Today, I walked the labyrinth at Unity on the Avenue Church on 17th Avenue in Denver. It was the first date I had with myself for a very long time. Here are some of the lessons I learned on my journey today:
There is no wrong or right way to move through life- there is only this moment to notice and embrace!
It is not about arriving and leaving, coming and going, beginning and ending- it is about becoming more aware of your journey at this moment, and finding peace.
I have a tendency to want to skip ahead in time- to look to what is coming next instead of really experiencing this moment. It took me most of the labyrinth to become aware of more than just the sound of passing cars- I finally tuned into the squirrel scampering up the fence, five different bird songs, and the crunch of the gravel under my feet. Then I noticed the blueberries, just two, dropped inside the path, and wondered who had dropped such a sweet surprise. When I was able to release the voices in my head, my heart steadied,and I became present to the world around me.

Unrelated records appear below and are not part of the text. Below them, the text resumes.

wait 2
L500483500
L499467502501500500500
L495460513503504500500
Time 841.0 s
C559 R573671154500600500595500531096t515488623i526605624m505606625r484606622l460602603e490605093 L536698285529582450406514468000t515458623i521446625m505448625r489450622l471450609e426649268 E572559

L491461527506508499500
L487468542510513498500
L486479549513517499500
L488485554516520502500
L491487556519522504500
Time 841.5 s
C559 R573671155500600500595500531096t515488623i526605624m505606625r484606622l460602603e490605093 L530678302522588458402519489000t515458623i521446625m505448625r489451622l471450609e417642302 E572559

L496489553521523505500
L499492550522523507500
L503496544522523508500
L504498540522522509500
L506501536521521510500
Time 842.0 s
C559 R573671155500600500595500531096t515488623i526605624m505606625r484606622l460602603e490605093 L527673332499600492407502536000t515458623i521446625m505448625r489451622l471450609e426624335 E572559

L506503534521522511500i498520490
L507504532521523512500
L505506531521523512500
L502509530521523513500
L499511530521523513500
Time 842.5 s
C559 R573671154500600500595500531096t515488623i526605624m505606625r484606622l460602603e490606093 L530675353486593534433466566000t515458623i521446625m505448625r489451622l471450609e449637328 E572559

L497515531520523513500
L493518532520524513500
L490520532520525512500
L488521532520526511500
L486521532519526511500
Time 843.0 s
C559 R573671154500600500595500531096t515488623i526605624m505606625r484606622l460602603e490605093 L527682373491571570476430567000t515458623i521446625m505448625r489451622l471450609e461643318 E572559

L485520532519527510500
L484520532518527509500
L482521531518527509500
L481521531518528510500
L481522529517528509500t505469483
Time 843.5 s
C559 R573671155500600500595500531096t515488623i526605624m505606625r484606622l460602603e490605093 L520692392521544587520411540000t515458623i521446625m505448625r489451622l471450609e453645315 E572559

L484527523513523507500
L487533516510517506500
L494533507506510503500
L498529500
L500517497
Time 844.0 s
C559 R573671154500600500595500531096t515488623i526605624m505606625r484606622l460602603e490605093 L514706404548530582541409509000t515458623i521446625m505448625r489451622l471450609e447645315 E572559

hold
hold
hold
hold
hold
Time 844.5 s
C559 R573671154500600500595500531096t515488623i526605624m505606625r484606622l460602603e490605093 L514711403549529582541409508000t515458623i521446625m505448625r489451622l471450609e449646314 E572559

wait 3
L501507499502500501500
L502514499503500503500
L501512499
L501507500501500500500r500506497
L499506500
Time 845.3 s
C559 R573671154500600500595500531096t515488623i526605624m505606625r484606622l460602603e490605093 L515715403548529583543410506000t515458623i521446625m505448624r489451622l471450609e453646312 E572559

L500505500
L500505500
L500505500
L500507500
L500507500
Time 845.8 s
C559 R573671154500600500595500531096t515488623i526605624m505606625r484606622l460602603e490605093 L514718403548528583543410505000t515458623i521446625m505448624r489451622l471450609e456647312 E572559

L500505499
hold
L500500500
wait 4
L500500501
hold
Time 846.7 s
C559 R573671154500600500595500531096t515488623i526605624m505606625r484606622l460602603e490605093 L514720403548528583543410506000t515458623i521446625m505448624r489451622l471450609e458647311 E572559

How is it that the 27 year old relationship with my husband and the 22 years of relationships with my children speak louder than the 48 years I have spent with myself? What I feel in the depths is a longing and desire to find me and develop a loving relationship with this soul, this body, this person who has been my life-long companion. I have no desire to tame her- rather I hope to unleash her passions for life and encourage her to come out and play, to increase the fun in her life. I want to love and accept all of her without judgment.
I am creating space in my life- setting my intention that quiet moments will be filled with conscious breath and more listening. The deeper meaning in my life will come with repeated trips to my center, moving deeper and deeper through the experiences in my life. And, like the author T. S Elliot says,
“We shall not cease from our exploration And at the end of all our exploring Will be to arrive where we started And know the place for the first time”
Will you join me as we wander through the inner wilderness our our own hearts, and learn to love ourselves for the first time?